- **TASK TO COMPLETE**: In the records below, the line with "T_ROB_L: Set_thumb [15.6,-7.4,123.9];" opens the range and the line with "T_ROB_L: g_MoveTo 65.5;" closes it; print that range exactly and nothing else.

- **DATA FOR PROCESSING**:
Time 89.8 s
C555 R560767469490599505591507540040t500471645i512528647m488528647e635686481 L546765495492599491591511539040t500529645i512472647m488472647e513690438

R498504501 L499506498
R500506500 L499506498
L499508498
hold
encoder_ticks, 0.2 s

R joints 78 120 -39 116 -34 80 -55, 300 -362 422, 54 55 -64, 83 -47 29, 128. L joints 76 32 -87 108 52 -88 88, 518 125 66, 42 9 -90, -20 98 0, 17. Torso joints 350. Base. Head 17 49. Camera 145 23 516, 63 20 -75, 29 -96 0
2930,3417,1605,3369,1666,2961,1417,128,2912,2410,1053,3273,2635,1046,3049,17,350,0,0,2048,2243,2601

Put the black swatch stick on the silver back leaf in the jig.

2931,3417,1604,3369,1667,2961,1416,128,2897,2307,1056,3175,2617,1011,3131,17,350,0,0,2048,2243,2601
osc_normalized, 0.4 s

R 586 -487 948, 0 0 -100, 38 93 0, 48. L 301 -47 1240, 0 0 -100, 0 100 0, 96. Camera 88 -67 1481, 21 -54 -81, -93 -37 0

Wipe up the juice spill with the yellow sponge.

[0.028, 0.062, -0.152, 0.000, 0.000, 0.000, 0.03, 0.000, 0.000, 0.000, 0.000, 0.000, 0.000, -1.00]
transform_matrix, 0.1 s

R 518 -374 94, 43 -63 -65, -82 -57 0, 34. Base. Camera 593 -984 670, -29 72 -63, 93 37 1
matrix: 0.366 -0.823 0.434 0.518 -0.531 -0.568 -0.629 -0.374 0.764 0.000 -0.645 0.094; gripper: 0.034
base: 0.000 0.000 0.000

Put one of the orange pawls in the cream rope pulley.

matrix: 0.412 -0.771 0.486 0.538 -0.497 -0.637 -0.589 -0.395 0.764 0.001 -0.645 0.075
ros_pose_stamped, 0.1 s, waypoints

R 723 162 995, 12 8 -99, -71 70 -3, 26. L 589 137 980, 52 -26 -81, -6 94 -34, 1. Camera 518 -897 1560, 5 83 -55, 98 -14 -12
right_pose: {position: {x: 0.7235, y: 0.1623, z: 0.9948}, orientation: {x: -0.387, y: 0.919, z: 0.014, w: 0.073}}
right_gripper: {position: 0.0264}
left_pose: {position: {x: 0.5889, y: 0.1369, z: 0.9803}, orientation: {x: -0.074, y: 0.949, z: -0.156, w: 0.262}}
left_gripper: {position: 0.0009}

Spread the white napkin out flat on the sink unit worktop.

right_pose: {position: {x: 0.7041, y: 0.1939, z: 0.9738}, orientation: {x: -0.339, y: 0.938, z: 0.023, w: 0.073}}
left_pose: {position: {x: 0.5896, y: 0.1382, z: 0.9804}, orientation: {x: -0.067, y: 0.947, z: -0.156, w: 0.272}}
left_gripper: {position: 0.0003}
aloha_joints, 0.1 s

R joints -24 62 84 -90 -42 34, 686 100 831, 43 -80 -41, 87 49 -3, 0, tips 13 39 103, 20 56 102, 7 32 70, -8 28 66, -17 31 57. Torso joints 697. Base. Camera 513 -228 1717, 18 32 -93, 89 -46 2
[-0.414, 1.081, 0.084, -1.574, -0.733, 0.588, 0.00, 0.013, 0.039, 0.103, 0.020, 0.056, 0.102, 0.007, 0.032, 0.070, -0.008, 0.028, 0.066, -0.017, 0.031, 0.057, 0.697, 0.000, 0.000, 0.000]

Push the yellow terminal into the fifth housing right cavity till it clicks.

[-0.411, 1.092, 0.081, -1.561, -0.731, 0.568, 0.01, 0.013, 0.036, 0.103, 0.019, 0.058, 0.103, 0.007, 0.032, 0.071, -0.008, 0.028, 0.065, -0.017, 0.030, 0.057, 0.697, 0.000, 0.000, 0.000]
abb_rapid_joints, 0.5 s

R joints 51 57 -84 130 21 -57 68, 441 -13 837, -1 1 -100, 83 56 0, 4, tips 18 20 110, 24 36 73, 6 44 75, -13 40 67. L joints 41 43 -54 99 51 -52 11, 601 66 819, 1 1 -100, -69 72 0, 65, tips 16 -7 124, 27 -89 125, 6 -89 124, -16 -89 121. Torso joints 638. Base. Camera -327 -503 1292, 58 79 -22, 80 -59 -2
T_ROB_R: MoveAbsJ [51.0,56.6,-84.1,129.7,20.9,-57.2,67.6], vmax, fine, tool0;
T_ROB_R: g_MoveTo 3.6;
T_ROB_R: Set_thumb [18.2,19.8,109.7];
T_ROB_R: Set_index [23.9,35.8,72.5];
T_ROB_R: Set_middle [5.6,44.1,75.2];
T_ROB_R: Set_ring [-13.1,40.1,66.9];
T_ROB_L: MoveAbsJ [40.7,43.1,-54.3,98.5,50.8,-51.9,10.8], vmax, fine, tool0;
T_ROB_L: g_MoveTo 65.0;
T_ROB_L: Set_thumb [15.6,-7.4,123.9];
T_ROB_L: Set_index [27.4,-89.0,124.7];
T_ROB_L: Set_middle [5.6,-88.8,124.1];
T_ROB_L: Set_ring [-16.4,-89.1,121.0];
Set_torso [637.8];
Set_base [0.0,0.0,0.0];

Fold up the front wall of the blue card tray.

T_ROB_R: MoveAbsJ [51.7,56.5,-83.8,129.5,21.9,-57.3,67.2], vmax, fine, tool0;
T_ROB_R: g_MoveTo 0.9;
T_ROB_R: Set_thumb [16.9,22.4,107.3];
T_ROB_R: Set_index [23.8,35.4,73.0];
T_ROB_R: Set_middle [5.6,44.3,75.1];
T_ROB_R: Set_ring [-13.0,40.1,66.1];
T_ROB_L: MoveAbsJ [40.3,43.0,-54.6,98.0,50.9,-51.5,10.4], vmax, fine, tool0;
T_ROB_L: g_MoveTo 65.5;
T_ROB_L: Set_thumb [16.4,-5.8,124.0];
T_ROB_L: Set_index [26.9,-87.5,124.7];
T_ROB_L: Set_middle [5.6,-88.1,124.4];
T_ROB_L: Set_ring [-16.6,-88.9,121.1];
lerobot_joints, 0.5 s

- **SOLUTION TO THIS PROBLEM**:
T_ROB_L: Set_thumb [15.6,-7.4,123.9];
T_ROB_L: Set_index [27.4,-89.0,124.7];
T_ROB_L: Set_middle [5.6,-88.8,124.1];
T_ROB_L: Set_ring [-16.4,-89.1,121.0];
Set_torso [637.8];
Set_base [0.0,0.0,0.0];

Fold up the front wall of the blue card tray.

T_ROB_R: MoveAbsJ [51.7,56.5,-83.8,129.5,21.9,-57.3,67.2], vmax, fine, tool0;
T_ROB_R: g_MoveTo 0.9;
T_ROB_R: Set_thumb [16.9,22.4,107.3];
T_ROB_R: Set_index [23.8,35.4,73.0];
T_ROB_R: Set_middle [5.6,44.3,75.1];
T_ROB_R: Set_ring [-13.0,40.1,66.1];
T_ROB_L: MoveAbsJ [40.3,43.0,-54.6,98.0,50.9,-51.5,10.4], vmax, fine, tool0;
T_ROB_L: g_MoveTo 65.5;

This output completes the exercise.